Czy to kiedykolwiek było surrealistyczne, że pracujesz z Beyoncé?
Ludzie ciągle o to pytają. Ona jest jeszcze człowiekiem, wciąż osobą, ona ma serce, emocje i jest cool. Ona stała się tak jakby moją starszą siostrą. Oczywiście jest to surrealistyczne w tym sensie, że jest jedną z największych gwiazd w dzisiejszych czasach. Ale poznałam ją, dla mnie jest moim szefem.

Jaki jest ulubiony teledysk, w którym brałaś udział?
„Single Ladies” jest moim ulubionym, bo jest symboliczny i odniósł taki sukces. Naprawdę podoba mi się też „Ego”, ale jaki jest Twój ulubiony?

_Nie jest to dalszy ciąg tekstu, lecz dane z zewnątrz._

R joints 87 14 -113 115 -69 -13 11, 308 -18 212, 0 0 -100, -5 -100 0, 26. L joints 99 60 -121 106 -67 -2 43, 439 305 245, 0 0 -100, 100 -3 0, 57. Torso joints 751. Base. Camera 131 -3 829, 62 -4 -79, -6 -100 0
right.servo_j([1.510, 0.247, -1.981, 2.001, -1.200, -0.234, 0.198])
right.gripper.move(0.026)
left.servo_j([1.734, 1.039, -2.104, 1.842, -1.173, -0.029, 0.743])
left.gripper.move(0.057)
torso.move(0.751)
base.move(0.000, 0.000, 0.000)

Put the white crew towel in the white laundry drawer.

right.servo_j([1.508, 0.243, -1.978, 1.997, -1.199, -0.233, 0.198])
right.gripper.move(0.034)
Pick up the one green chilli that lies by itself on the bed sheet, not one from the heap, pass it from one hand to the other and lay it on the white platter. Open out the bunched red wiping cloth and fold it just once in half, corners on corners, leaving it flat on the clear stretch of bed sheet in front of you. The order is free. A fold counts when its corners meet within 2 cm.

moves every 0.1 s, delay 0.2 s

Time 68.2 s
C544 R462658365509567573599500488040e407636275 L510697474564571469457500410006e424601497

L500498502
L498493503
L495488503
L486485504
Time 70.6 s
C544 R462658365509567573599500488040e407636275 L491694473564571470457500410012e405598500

Moim ulubionym jest „Run The World”. Oglądałam film dokumentalny, i czapki z głów dla was, bo nie mogłam naśladować go. Mogę naśladować „Single Ladies” i „Get Me Bodied”, ale „Run The World” jest trudne.
To był długi proces, kręciliśmy go trzy dni.

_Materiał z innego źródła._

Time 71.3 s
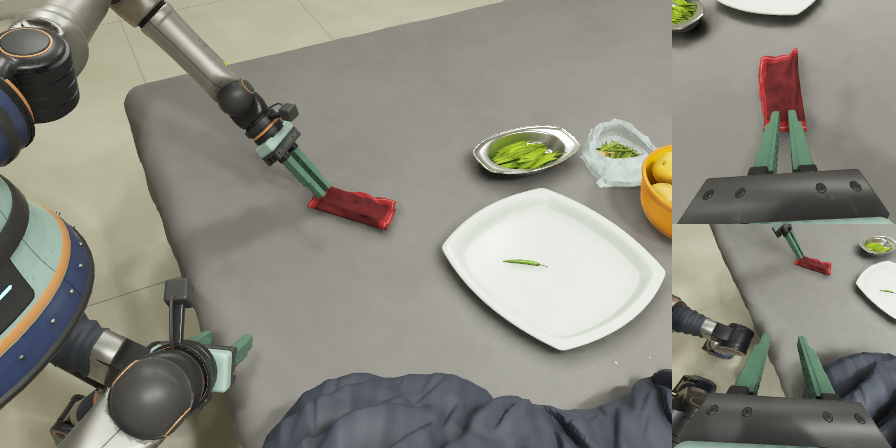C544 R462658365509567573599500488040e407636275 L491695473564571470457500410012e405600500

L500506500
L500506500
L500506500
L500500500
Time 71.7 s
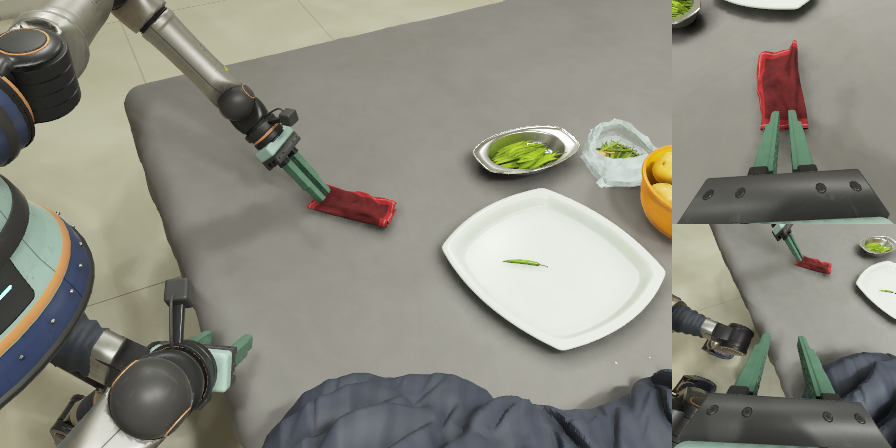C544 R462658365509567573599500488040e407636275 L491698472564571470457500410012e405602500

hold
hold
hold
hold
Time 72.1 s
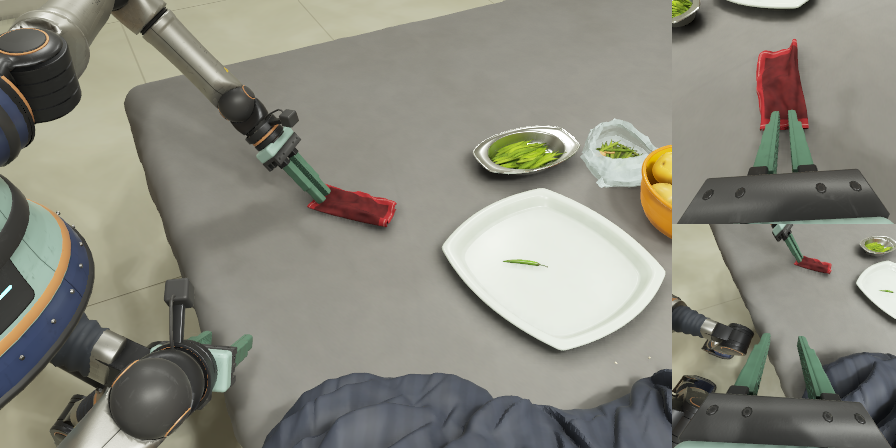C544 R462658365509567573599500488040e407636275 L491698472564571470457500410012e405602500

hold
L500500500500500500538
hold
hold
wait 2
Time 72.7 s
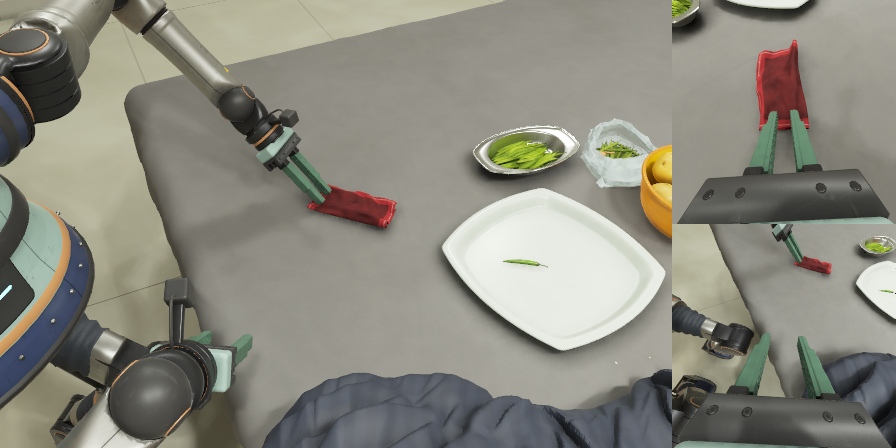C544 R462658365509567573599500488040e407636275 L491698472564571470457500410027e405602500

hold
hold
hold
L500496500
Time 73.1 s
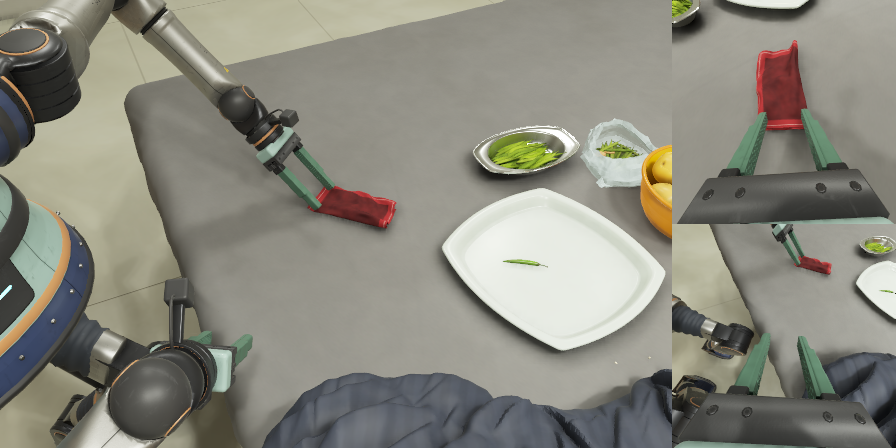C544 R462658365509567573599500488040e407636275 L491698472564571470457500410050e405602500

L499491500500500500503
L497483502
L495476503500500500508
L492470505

Jak dużo czasu zajęła Ci nauka tej choreografii?
To kolejny z tych, który był jak warsztat przez tygodnie. Kimmie i ja jesteśmy zwykle już na procesie twórczym z choreografem. Pracujemy nad nią, wypróbowujemy ją, pokazujemy jej. Jeśli jej się podoba, to się podoba. Jeśli nie, mówi: „ehh, spróbujmy czegoś innego” i my to robimy.

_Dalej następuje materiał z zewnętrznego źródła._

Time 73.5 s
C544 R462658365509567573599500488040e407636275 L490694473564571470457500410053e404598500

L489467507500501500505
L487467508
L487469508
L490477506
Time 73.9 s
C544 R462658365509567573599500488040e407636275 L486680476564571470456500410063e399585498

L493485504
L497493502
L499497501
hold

Która choreografia była najtrudniejsza do nauczenia się?
Jest kilka poziomów trudności. Mamy choreografie, które mogą być trudne i sytuacje, które mogą być trudne. Ciężko było tańczyć na piasku w „Run The World”. Reklama H&M była trudna ze względu na różne elementy.

Naprawdę?
Tak, wygląda fajnie i zabawnie, ale to było piekło na planie! Mieliśmy piasek w każdej szczelinie ciała o której możesz tylko pomyśleć, w uszach, oczach i włosach przez tygodnie. Kręciliśmy cztery różne żywioły. Mieliśmy ziemię, którą był piasek. Dla wody byliśmy w słonej wodzie i mieliśmy ją w oczach. Mieliśmy wiatr, który sprawiał wrażenie jakbyśmy zaraz miały zostać zdmuchnięte z klifu. Potem był ogień, a ogień to po prostu ogień oczywiście.

I musiałaś wyglądać prosto pięknie w tym samym czasie.
Oczywiście, ale w międzyczasie nikt nie wie o tym, że to było bolesne i trudne.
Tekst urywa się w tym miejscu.